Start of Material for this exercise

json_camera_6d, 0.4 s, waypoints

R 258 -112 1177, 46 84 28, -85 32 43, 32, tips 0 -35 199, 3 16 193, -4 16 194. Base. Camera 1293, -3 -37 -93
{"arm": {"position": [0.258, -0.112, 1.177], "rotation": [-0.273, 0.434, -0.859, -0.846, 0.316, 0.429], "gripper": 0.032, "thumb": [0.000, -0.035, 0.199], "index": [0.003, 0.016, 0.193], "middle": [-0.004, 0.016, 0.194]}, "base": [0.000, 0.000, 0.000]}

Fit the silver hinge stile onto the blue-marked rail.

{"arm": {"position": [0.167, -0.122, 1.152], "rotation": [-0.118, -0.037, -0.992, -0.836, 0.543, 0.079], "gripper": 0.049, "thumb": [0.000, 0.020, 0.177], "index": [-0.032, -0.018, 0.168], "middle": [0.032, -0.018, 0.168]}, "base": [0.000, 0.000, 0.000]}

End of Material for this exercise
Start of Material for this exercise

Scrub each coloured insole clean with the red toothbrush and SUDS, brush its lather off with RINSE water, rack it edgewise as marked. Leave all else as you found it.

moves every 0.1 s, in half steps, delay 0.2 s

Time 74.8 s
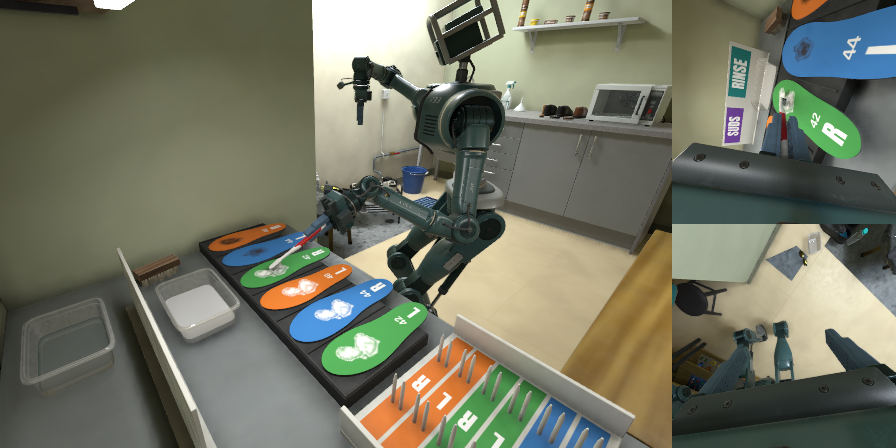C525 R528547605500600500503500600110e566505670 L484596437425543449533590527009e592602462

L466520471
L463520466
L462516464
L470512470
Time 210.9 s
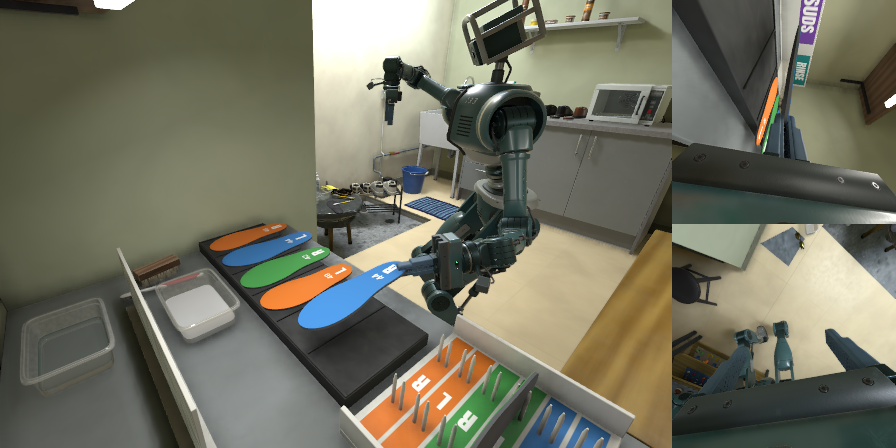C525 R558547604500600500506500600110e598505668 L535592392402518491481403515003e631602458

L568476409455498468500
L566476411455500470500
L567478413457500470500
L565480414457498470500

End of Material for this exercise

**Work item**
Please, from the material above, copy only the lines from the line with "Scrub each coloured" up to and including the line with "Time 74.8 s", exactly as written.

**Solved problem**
Scrub each coloured insole clean with the red toothbrush and SUDS, brush its lather off with RINSE water, rack it edgewise as marked. Leave all else as you found it.

moves every 0.1 s, in half steps, delay 0.2 s

Time 74.8 s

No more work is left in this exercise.